In summary, Keynes’ peculiar treatise on probability can be warmly recommended to those few who retain the intellectual integrity to research the foundations of a subject in a never-ending quest to refine one’s own understanding of things. This reviewer at all events is convinced that a qualitative approach to the foundations of probability has its virtues, in much the same way as does the field of metamathematics and proof theory, inspired by Hilbert and Gödel. Nobody supposes that metamathematics ought to supplant ordinary mathematics per se, recourse to which will always be demanded by real-world problems, merely that one should occupy a portion of one’s attention with the former so as to sharpen his insight into the latter.
For we are habituated to a predominance of the statistical-mechanical paradigm of the theoretical physicist, for which a strictly numerical methodology is indeed appropriate and which lends itself so nicely to a mathematical formulation. This accomplished, all the wonderful techniques of modern analysis become applicable to problems of probability and very deep theorems can be proved. Not only this, we have every right to suppose them relevant to the natural world. Why, then, bother to resurrect Keynes’ dusty old treatise?

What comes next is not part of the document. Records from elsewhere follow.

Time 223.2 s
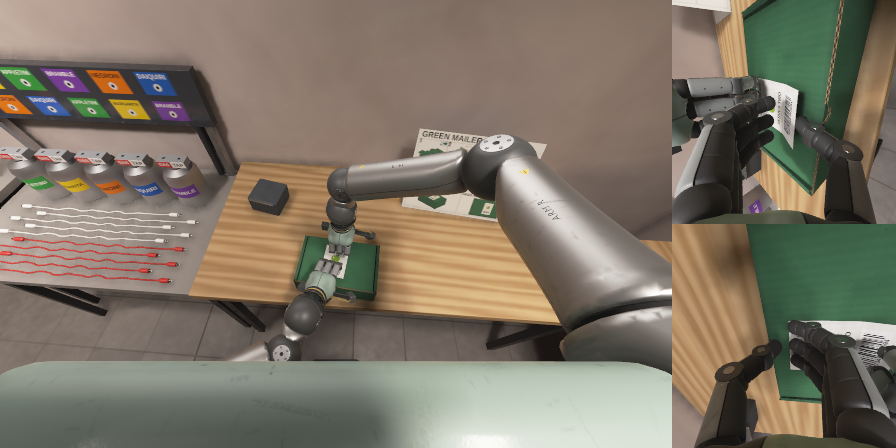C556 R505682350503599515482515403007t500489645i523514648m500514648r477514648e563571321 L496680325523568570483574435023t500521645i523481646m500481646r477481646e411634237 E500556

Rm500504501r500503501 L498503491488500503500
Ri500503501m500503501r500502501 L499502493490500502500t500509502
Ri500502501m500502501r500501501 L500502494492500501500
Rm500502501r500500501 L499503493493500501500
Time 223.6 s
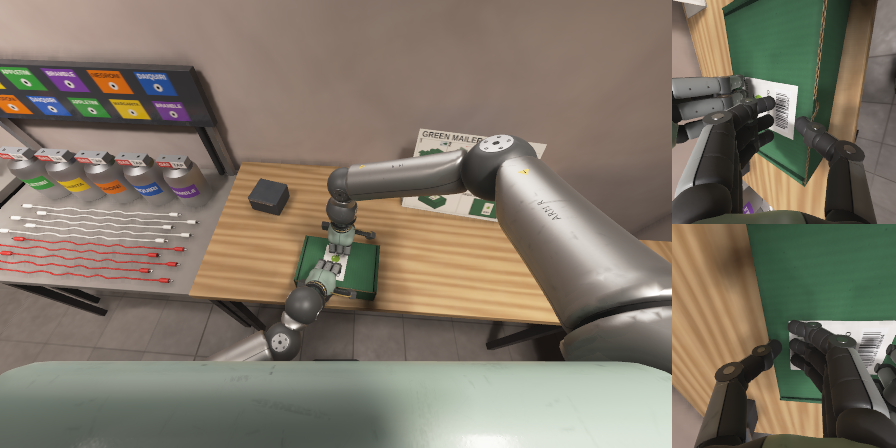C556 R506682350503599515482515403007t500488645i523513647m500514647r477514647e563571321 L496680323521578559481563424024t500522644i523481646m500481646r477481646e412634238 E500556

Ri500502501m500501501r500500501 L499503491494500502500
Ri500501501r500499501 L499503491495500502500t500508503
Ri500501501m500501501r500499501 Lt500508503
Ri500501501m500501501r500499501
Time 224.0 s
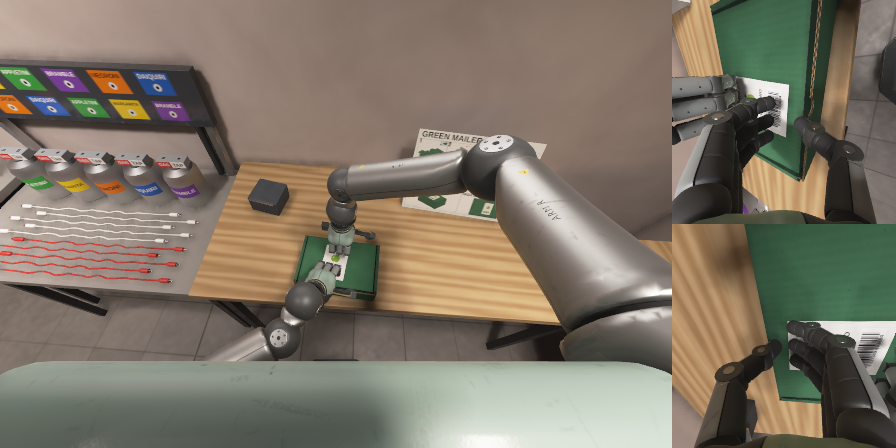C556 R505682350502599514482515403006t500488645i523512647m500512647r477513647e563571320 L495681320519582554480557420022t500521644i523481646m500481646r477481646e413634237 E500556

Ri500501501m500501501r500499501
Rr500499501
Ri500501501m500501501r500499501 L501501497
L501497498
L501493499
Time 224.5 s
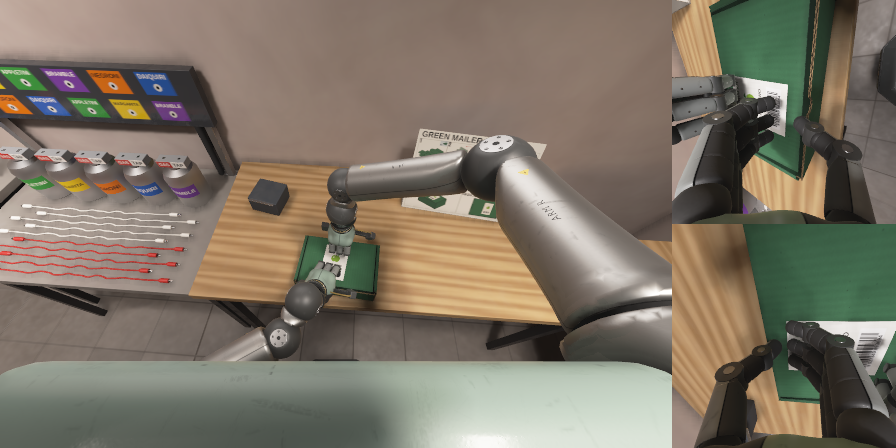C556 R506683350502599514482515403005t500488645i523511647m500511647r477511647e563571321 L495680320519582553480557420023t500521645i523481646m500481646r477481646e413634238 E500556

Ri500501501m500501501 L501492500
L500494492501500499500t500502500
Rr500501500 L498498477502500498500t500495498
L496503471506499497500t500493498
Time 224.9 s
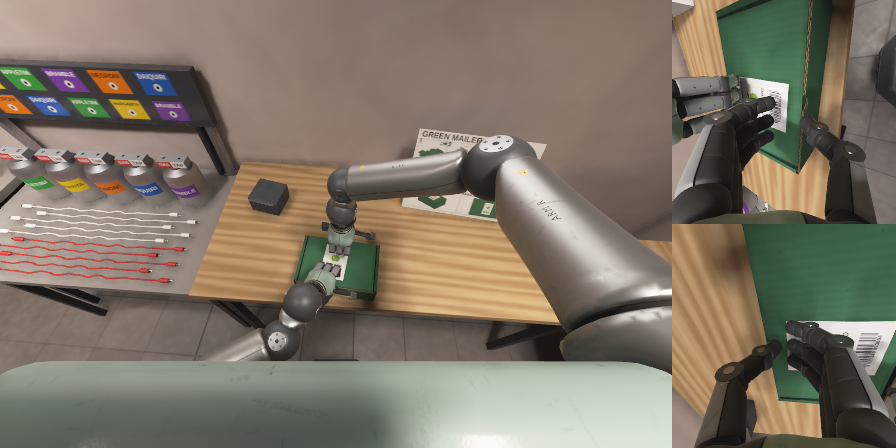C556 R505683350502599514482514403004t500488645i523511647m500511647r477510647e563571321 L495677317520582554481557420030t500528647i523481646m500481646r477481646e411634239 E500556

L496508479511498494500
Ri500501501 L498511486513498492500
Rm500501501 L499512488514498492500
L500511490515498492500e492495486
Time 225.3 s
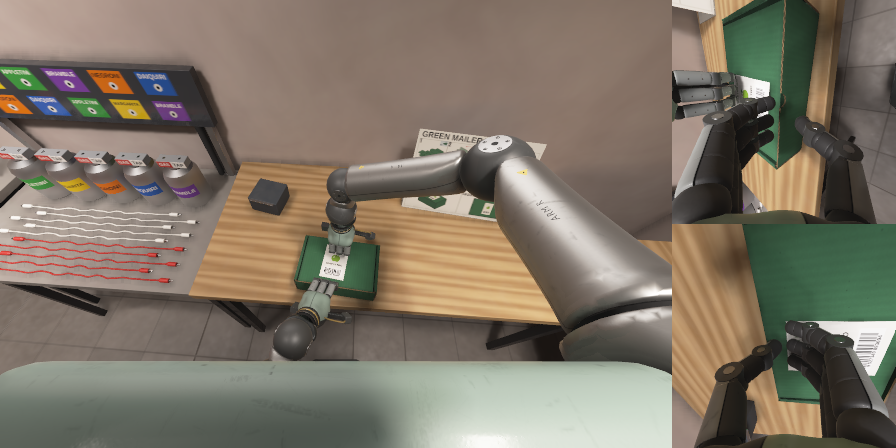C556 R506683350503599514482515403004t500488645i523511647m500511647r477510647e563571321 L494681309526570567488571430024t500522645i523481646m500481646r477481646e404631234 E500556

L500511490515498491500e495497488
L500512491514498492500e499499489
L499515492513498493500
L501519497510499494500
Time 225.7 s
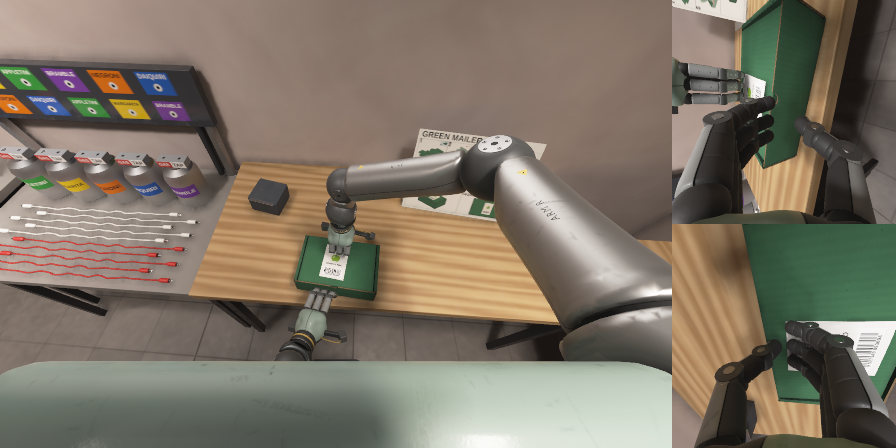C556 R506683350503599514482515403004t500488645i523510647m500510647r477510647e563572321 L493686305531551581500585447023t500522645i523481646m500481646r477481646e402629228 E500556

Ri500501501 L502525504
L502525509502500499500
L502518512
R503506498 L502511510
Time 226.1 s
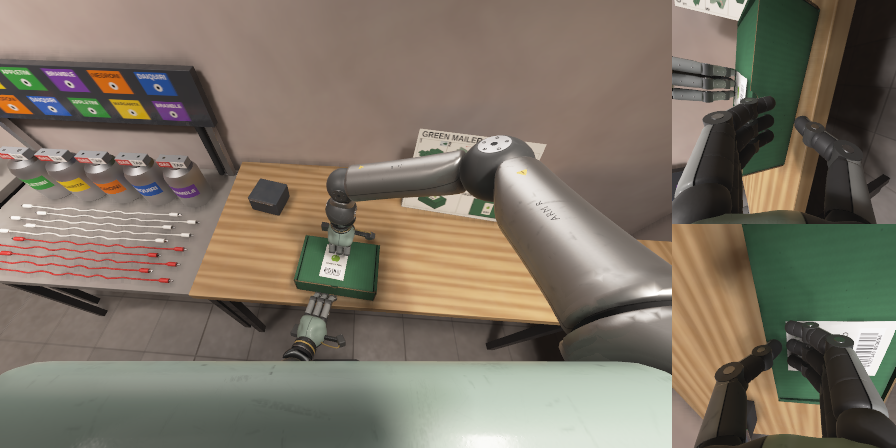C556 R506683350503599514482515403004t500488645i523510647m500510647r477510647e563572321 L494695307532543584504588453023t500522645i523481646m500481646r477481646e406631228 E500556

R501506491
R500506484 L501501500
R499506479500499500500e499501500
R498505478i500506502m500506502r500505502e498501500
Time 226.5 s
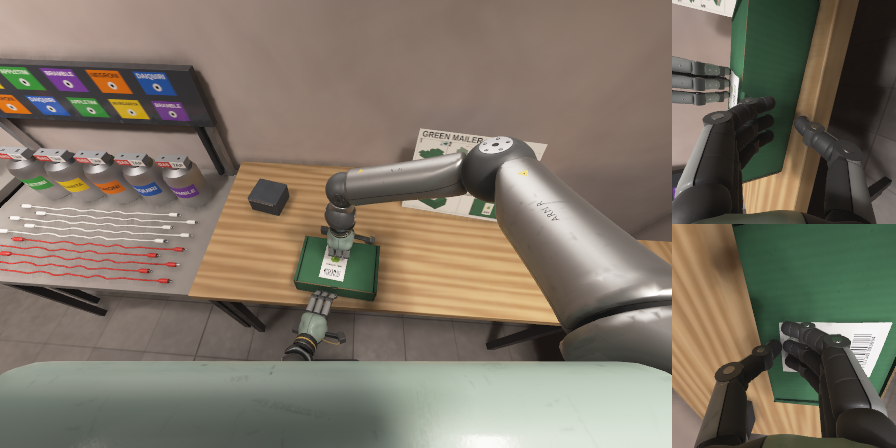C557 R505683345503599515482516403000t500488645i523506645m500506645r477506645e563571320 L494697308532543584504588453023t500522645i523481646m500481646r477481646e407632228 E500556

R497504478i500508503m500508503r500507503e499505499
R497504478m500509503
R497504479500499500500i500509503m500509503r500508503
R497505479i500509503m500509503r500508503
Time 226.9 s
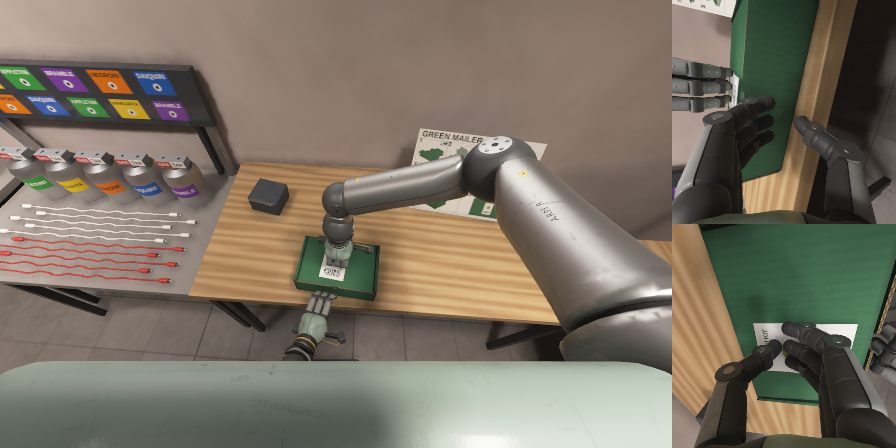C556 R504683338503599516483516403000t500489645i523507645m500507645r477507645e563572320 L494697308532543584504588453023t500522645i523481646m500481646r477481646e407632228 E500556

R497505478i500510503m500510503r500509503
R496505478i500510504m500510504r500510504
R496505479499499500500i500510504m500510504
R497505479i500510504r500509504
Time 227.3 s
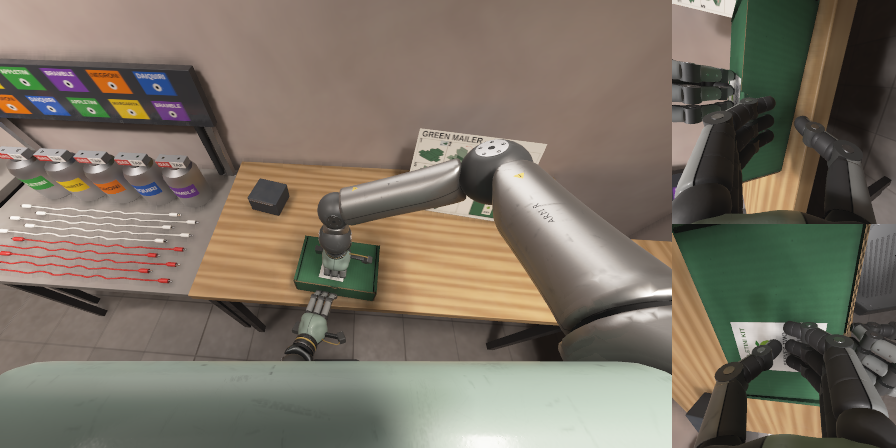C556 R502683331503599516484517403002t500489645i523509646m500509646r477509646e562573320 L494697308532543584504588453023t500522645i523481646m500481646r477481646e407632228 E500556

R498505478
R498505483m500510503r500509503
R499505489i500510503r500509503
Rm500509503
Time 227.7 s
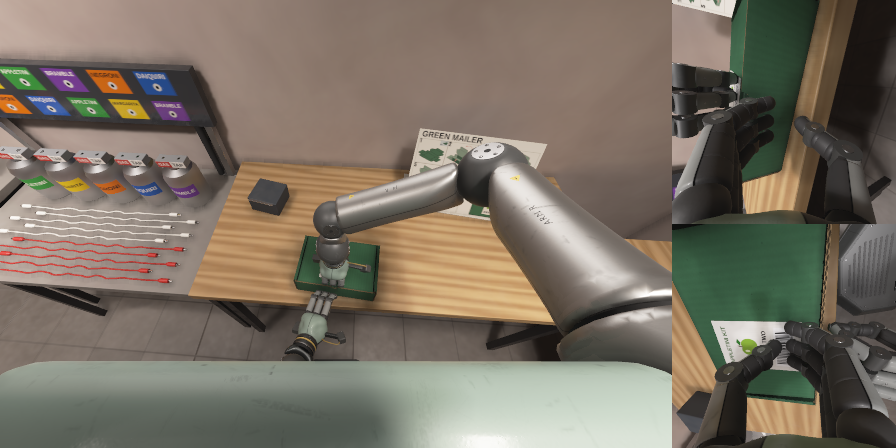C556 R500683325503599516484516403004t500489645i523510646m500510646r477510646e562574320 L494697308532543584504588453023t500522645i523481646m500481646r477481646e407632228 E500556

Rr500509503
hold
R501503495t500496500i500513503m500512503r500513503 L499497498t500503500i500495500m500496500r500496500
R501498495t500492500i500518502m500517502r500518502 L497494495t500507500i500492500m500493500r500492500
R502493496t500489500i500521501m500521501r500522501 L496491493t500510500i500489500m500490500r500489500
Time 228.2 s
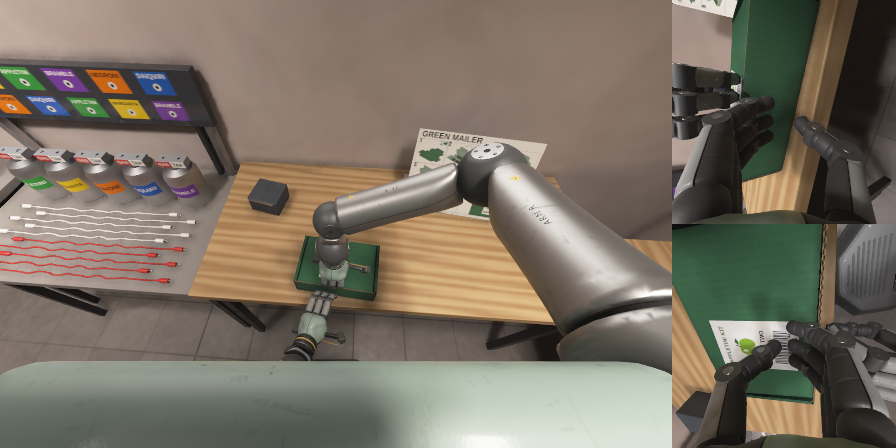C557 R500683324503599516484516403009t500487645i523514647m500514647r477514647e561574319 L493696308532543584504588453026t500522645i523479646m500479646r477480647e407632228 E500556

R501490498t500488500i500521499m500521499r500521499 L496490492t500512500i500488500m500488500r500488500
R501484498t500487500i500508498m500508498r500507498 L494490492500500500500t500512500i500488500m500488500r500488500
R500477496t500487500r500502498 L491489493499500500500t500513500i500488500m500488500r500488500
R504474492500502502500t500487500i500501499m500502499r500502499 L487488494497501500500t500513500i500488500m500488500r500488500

The real world is not the same as the natural world, but a superset of the latter. The complications of the theory of probability issue from two sources: first, technical difficulties in formulating the problem and in solving the implied calculations, such as any undergraduate physics major encounters in a course on statistical thermodynamics. A great deal of ingenuity has in fact been poured into the development of an art by which to facilitate the practical overcoming of such challenges – but pace Kolmogorov this does not by a long stretch constitute the whole of the theory! The second source, then, lies in the process of assessing whether the statistical assumptions underlying a given probabilistic model do in fact hold up when it is brought to bear on actual instances in the real world, as anyone who has had occasion more than to dabble in so-called data science and mining knows very well. But here seasoned judgment counts for a lot more than calculational facility, which is all the mere numbers man has. So, once confronted with real-world applications, it is by no means evident that all probabilities must be numerical and Keynes’ perspective becomes pertinent. At any rate, it behooves everyone in our time to run through Keynes’ arguments once more merely to have his complacency perturbed – we who may be superlative calculators but who have all but lost any capacity for prudence in decisions bearing upon the meanings of things.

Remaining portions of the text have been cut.